ARM Cross Compiler
Cross Compile Chain for ARM system TS-7390
Some hints were taken from: http://www.ethernut.de/en/documents/cross-toolchain-osx.html However, this does not work right for the TS arm platforms. These instructions worked for me with a TS-7390 board.
These instructions worked on both Mac OS X 10.5 and Red Hat Linux 5.3
Get the sources
Sources obtained from:
curl -O ftp://gcc.gnu.org/pub/binutils/releases/binutils-2.18.tar.bz2 curl -O ftp://gcc.gnu.org/pub/gcc/releases/gcc-4.2.2/gcc-core-4.2.2.tar.bz2 curl -O ftp://gcc.gnu.org/pub/gcc/releases/gcc-4.2.2/gcc-g++-4.2.2.tar.bz2 curl -O ftp://sourceware.org/pub/gdb/releases/gdb-6.7.1.tar.bz2
GNU Build instructions at: http://gcc.gnu.org/install/build.html
Untar in the ~/crosscompile/ directory or some other location of choice.
Prepare the sysroot
Presumably you want to compile code on your host system for some target system. If this target system runs Linux, you'd want to be able to access all the libraries and header files from the target system on your host system. Otherwise, why bother with a cross compiler.

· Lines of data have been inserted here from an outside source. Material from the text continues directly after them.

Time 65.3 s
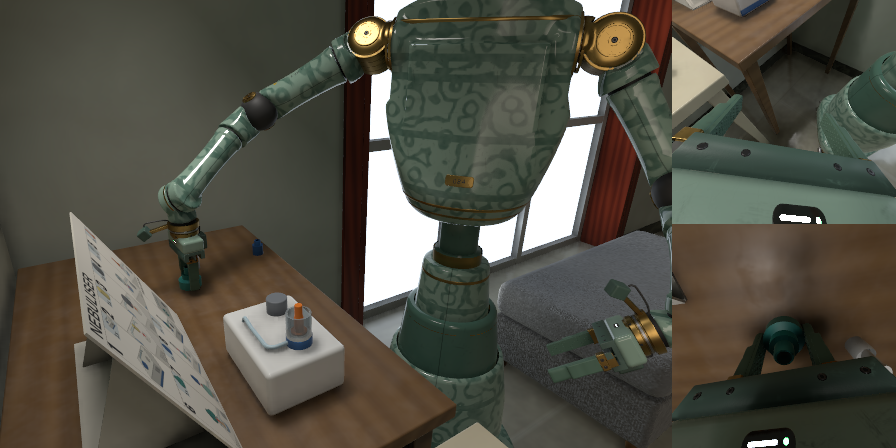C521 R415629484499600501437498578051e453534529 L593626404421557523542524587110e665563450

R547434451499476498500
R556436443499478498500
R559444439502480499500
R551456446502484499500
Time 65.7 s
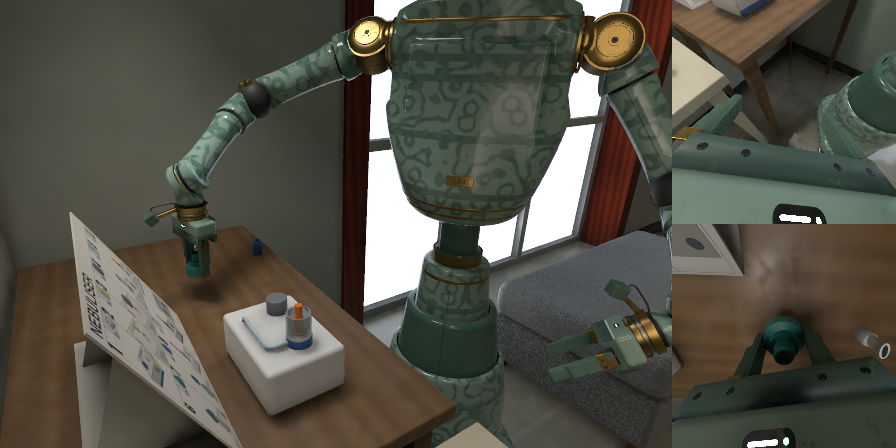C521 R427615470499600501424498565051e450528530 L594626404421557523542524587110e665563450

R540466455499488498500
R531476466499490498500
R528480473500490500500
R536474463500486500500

On the target system, create a includes.tgz from /usr/includes and libs.tgz from /usr/libs and liblibs.tgz from /lib:
tar czvf /tmp/includes.tgz /usr/include tar czvf /tmp/libs.tgz /usr/lib /lib
On the host, expand these in the new sysroot for the target.

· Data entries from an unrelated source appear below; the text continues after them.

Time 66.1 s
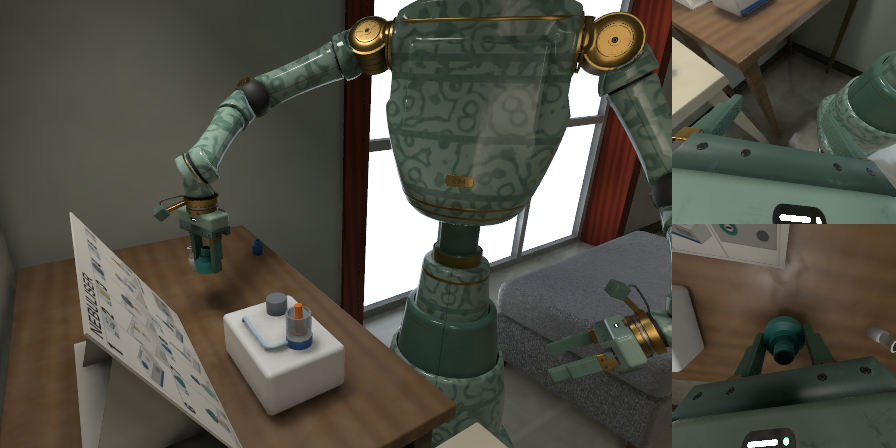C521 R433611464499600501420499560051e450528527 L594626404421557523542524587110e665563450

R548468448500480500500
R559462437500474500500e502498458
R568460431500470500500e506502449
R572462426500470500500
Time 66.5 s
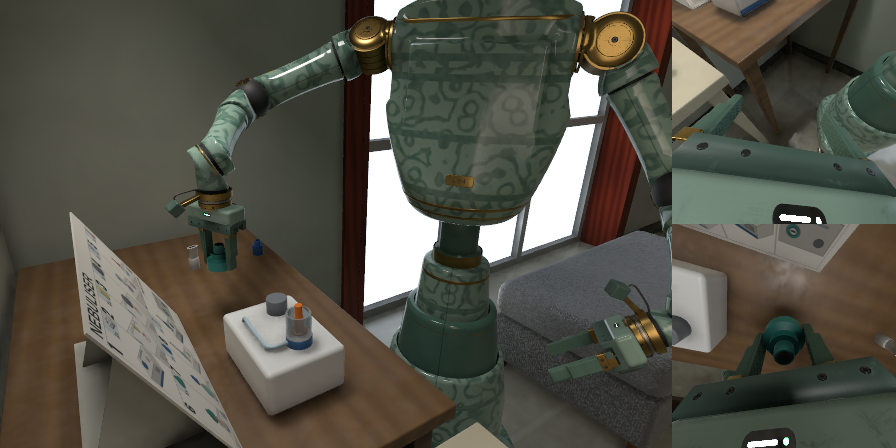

mkdir /usr/local/arm-linux-gnu/ cd /usr/local/arm-linux-gnu/ tar xzvf ~/include.tgz tar xzvf ~/libs.tgz
You should now have a copy of the relevant libraries in your /usr/local/arm-linux-gnu directory.
FIRST MAKE THE BINUTILS
On the host, go to binutils directory (where you untarred the binutils tar file, then cd into binutils-2-18), create a build-arm-linux subdirectory (mkdir build-arm-linux), and run:
For a gnu distro (Etch)
cd build-arm-linux ../configure --target=arm-linux-gnu --prefix=/usr/local/arm-linux-gnu --with-sysroot=/usr/local/arm-linux-gnu --with-local-prefix=/usr/local/arm-linux-gnu/arm-linux-gnu --disable-nls --with-gcc --with-gnu-as --with-gnu-ld
For a gnueabi distro (Lenny)
../configure --target=arm-linux-gnueabi --prefix=/usr/local/arm-linux-gnueabi --with-sysroot=/usr/local/arm-linux-gnueabi --with-local-prefix=/usr/local/arm-linux-gnueabi/arm-linux-gnueabi --disable-nls --with-gcc --with-gnu-as --with-gnu-ld
(Note for Mac: Check that makeinfo points to makeinfo or /usr/bin/makeinfo and not the Tex version!)
Compile and install:
make make install
Compile GCC
On the host, go to gcc-4.2.2 directory (where you untarred gcc-4.2.2, then cd into gcc-4.2.2 directory) and configure with:
mkdir build-arm-linux cd build-arm-linux ../configure --target=arm-linux-gnu --prefix=/usr/local/arm-linux-gnu --with-sysroot=/usr/local/arm-linux-gnu --with-local-prefix=/usr/local/arm-linux-gnu/arm-linux-gnu --disable-nls --enable-threads=posix --enable-symvers=gnu --enable-__cxa_atexit --enable-languages=c,c++ --enable-shared --enable-c99 --enable-long-long
(Some of the options were taken from the crosstool chain configuration provided by embeddedarm.com, they can also be found on the compiler of the target system, ask it with "gcc -v")
Compile and install:
make make install
The compiler and everything needed should now be installed in /usr/local/arm-linux-gnu/bin. Add this to your path and run these versions as "arm-linux-gnu-gcc" etc.